You want to talk about video games setting weird examples of gender roles? The Damsel in Distress has occurred in fiction of all sorts, for ages — but it’s only in video games that the hero, the male protagonist, is so stripped of personality and humanity. It’s a game mechanics thing, I know — early on, it had more to do with memory demands; even in modern games, the silence of the protagonist is a space that the player can fill with his or her own thoughts and emotions. If we don’t feel like we’re in control of the player character, we don’t feel like we’re playing a game, and the whole point is stripped away. So, it’s not like it’s done for no purpose. But that doesn’t mean it can’t be interpreted, can’t be seen as symbolic, or can’t have ramifications on what players come to think about the nature of heroes and heroism.

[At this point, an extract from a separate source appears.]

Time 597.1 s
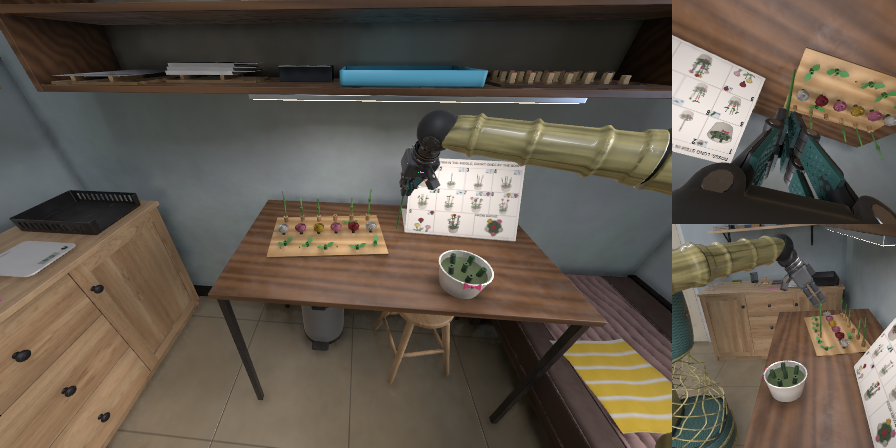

Personally, I think a player would come away from Super Mario Bros. — and, potentially, most other damsel-rescuing / world-saving games — less with a toxic impression of females and their roles, and more with a toxic impression of the purpose of males. That males want to — or should — attack anything that moves, and that they can’t or won’t solve problems peacefully. That males are expected to fix any problem, by whatever means necessary. That males should not need help. That males should not ever show fear, nor any other emotion. That males should not ever get physically tired. That males are greedy, and will gather money or points or anything else just for the sake of Having The Most. That males cannot make a mistake without it meaning their death, and the probable end of the world. That males should suffer intense pain, without displaying emotion, just to be considered men at all.
Sure, games downplay the mythic significance of the Princess, the way she’s important to the unity and order of the entire world. But they also downplay the practical, worldly issues of the hero — playing him up as something more than just himself, all the while disregarding the absolute trauma that prettymuch any given game puts the guy through. What’s worse, honestly — being kidnapped and held in a pit, or running for miles, forgoing food, water, and sleep, and fighting off battalions of enemies at the risk of life and limb? That we’d see the one as problematic and the other as perfectly natural, even desirable or glorious, is telling.
In the end, anyone who thinks the Damsel In Distress trope is inherently misogynistic just doesn’t have a good enough imagination. I’m not saying it’s inherently misandrist, either. It’s just a method of telling a story, and it’s not inherently problematic to -anyone-. But I do think it could be used in more interesting ways than it currently is. And I’m not just talking about sprite-swapping and pronoun-editing, either, fun as those are. I have ideas for a game where the intro makes you believe it’s a standard rescue-the-princess game — but, in actual gameplay, you ARE the princess, you know it’s a setup, you escape, and you have to try to reach the ‘hero’ before he destroys himself. Or a game where the young male protagonist does have to face dangers to save a female who’s important to him — his mother. He’s not the only person in the world who’s capable of it — he’s just the only one who cares enough. It might have different gameplay, as well – sure, you could hit the enemies with a bat, but implicit in the entire story would be “What would your mother say?” Or, just a straight-up Save The Princess / Goddess / World one where it gets a little more heavyhanded with that symbolism — and a lot more sympathetic to the trials the hero goes through.
Women don’t have to be damsels in distress. But men don’t have to be heroes in distress, either.